Key words: brain injury biomechanics, brain material, controlled cortical impact, finite element method, heterogeneous hippocampus injury, rat brain modeling

Introduction

In vivo animal traumatic brain injury (TBI) experiments have demonstrated heterogeneous injury patterns under various trauma conditions.

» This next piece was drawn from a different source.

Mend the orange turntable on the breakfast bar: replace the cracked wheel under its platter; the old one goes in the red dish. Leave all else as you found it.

In controlled cortical impact (CCI), despite the fact that the CA3 region of the hippocampus is positioned deeper beneath the impactor and is more resistant to hypoxia-ischemia, compared to CA1,1 interestingly, the CA3 region was more injured compared to the CA1 region.26 Through stereological analysis, Witgen and colleagues7 reported similar CA1 and CA3 injuries under lateral fluid impact, whereas with the similar fluid impact device and stereological estimation, Grady and colleagues8 observed a significant neuronal loss in CA3. Such regional susceptibility to trauma load may be the result of both regional mechanical responses and cellular or physiological processes. Understanding mechanisms for this heterogeneous pattern can help TBI researchers to better understand the experimental CCI model to facilitate the translation of knowledge from in vivo experiments to real-world TBI injuries more efficiently.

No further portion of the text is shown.